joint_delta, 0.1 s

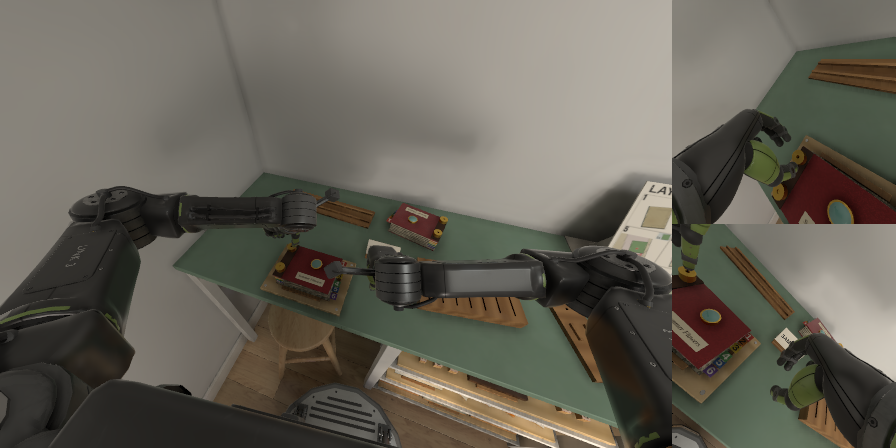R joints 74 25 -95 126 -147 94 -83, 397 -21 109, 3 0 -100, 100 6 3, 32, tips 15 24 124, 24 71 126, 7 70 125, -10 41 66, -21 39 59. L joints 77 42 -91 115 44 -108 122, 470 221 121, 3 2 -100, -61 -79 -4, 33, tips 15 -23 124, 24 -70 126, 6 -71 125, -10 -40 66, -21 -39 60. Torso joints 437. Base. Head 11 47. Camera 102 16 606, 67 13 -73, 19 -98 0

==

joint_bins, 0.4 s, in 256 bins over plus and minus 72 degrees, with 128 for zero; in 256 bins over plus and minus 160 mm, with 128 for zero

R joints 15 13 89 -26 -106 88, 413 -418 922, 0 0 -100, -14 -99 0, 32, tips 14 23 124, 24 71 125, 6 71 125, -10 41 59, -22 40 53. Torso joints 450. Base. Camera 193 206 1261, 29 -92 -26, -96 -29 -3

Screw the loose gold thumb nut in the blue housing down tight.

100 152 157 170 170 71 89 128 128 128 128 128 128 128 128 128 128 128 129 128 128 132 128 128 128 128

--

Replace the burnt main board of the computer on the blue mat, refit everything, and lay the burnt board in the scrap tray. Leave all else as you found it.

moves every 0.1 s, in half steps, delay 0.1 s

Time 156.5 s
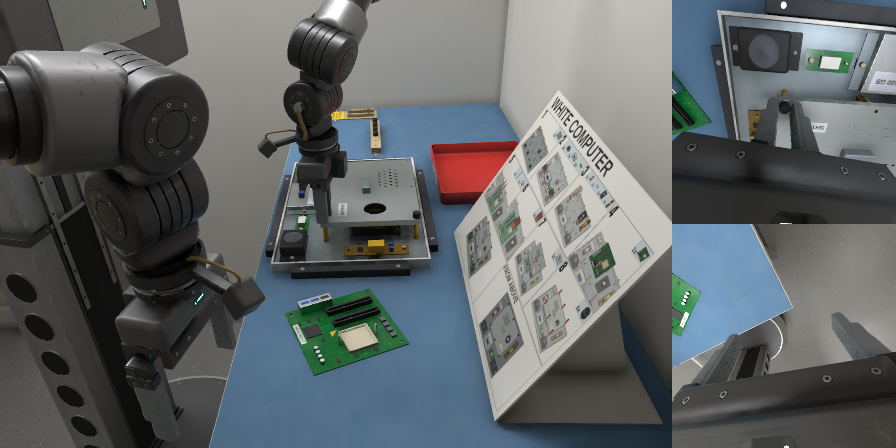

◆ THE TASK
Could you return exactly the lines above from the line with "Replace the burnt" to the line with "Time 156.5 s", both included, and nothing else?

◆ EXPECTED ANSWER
Replace the burnt main board of the computer on the blue mat, refit everything, and lay the burnt board in the scrap tray. Leave all else as you found it.

moves every 0.1 s, in half steps, delay 0.1 s

Time 156.5 s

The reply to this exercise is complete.